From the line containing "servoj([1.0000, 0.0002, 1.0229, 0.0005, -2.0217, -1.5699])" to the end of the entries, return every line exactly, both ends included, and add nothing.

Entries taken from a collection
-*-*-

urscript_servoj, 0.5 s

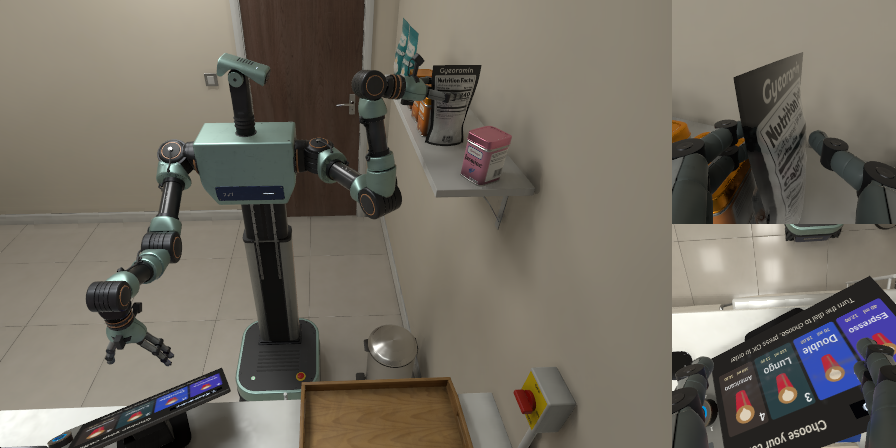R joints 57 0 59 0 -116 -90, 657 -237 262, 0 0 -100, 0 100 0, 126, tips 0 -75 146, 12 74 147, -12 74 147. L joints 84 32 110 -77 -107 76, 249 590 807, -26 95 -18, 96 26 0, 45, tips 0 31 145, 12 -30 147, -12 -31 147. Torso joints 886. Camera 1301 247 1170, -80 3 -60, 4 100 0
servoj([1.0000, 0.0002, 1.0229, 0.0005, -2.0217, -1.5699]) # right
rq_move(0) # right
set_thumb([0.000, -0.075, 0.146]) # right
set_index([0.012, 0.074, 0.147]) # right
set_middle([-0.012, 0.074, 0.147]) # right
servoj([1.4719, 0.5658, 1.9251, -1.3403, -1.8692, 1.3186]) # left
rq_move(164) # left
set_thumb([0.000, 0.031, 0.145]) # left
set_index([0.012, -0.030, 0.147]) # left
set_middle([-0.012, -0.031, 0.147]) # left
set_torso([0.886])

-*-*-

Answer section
servoj([1.0000, 0.0002, 1.0229, 0.0005, -2.0217, -1.5699]) # right
rq_move(0) # right
set_thumb([0.000, -0.075, 0.146]) # right
set_index([0.012, 0.074, 0.147]) # right
set_middle([-0.012, 0.074, 0.147]) # right
servoj([1.4719, 0.5658, 1.9251, -1.3403, -1.8692, 1.3186]) # left
rq_move(164) # left
set_thumb([0.000, 0.031, 0.145]) # left
set_index([0.012, -0.030, 0.147]) # left
set_middle([-0.012, -0.031, 0.147]) # left
set_torso([0.886])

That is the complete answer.